Postdoc Scholar
University of Waterloo
Email: [firstinitial]654[lastname]@uwaterloo.ca
Postdoc Scholar
University of Waterloo
Email: [firstinitial]654[lastname]@uwaterloo.ca
Photo credit: The Fields Institute, April 2026
I am a junior researcher in mathematics. Below are two ways of describing what I think about; I hope at least one of them speaks to you.
Previously, I have been a postdoc at the University of Waterloo (2024-2026) and the University of Alberta (2021-2024). I obtained my PhD from the University of Illinois at Urbana-Champaign in 2021.
I am interested in algebraic geometry and symplectic geometry inspired by Homological Mirror Symmetry (HMS).
My past research studies HMS for toric varieties under GIT wall-crossings from the perspective of the coherent-constructible correspondence (CCC), window categories, and noncommutative algebra. In short, the HMS/CCC for all birational models of toric varieties over the GKZ fan can be understood uniformly in terms of a combined Lagrangian skeleton and a combined "Cox category". The equivalence between the two is given by an exit (homotopy) path algebra description of the skeleton and its natural monomial labels matching the morphisms of the line bundles in the Cox category forming a full strong exceptional collection.
Building on these, my current research has two guiding aims:
To strengthen the connection between Cox-level HMS/CCC and its underlying noncommutative algebraic geometry concerning exceptional collections, mutations, Calabi-Yau completions, and noncommutative (crepant) resolutions.
To extend this birationally enhanced perspective of toric HMS to a more robust framework connecting the moduli space of Lagrangian skeleta/Weinstein pairs to its mirror birational geometry, applicable to non-toric cases.
Achieving these goals involves using natural symplectic/microlocal constructions to identify meaningful algebraic properties of the coherent derived categories, which is the main challenge in this research philosophy.
In the context of toric GIT wall-crossing, window theory provides an important tool for relating the derived categories of different birational models inside a common derived category of multigraded modules. One of my goals is to develop a more intrinsic version of window theory directly from the A-side. I hope that such an approach could offer new insights into the underlying geometry of mirror symmetry and lead to some desired applications in algebraic geometry.

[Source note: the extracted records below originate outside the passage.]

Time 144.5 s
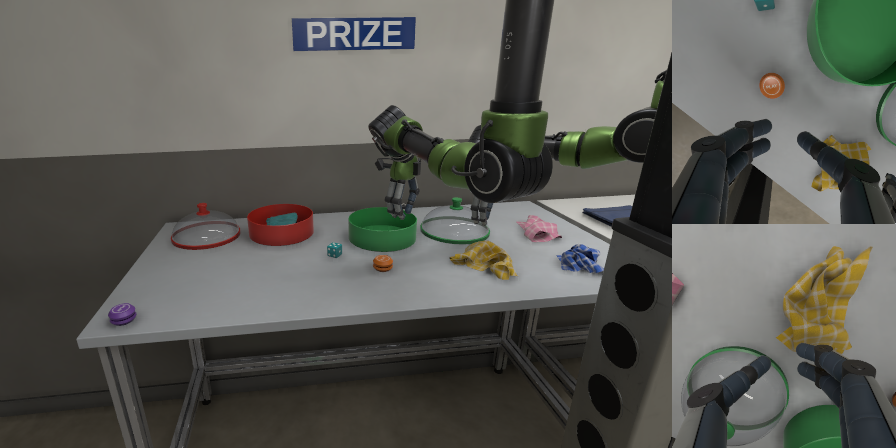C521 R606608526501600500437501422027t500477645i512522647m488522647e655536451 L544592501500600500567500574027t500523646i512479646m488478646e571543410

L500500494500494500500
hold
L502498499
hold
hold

Some of my perspectives are also strongly influenced by the rich interaction between quiver theory over toric Calabi–Yau threefold singularities and tilting, torus dimers, and tropicalized fibers of mirror Landau–Ginzburg models, as developed in the physics literature in the 2000s. I also hope to generalize the mathematics of this story in several natural directions connected to the above research aims.
I am interested in the algebra and geometry inspired by a categorical form of type IIA/IIB string duality commonly known to mathematicians by the name of Homological Mirror Symmetry (HMS).
HMS asserts that for a pair of mirror Calabi–Yau manifolds (X,Y), the category of topological B-branes on X is equivalent to the category of topological A-branes on Y. This correspondence exchanges complex moduli with Kähler moduli, coherent sheaves with Lagrangian cycles, and extension groups with Floer cohomologies, providing a precise categorified form of superstring T-duality in the type II theories. HMS captures how two apparently distinct quantum field theories - the topological A-model and B-model - encode equivalent information about the same underlying superstring background. Morphisms in these categories correspond to open-string states, and the compositions record worldsheet instanton corrections.
My past research develops mathematical applications of this duality in settings where both sides can be computed explicitly, primarily for toric varieties. Toric varieties admit combinatorial descriptions that make their mirrors accessible via Laurent polynomials, whose Fukaya categories can be modelled microlocally by constructible sheaves on real tori. This makes it possible to realize D-brane gauge theories, wall-crossing phenomena, and noncommutative resolutions entirely within a unifying geometric framework. My current research has two guiding aims:
To solve concrete problems in commutative and noncommutative algebraic geometry using HMS as a mechanism;
To develop a combinatorial symplectic geometry framework to describe categorical wall-crossing and phase transitions of supersymmetric gauge theories.
Achieving these goals involves using the correct mirror constructions to identify meaningful algebraic properties of the coherent derived categories. I have studied how this works concretely in the context of toric GIT wall-crossings using window categories. These categories correspond to different gauge theory sectors within a common "ultraviolet" category. Each infrared phase selects a subset of UV branes which survive under a particular stability condition and RG flow to that phase. My work uses symplectic and microlocal techniques to describe the geometry of the mirror A-brane transports and develop applications of this geometric description to birational geometry and noncommutative algebra.
Some of my perspectives are heavily inspired by quiver gauge theory, brane tilings, brane webs and related structures appearing in physics literature.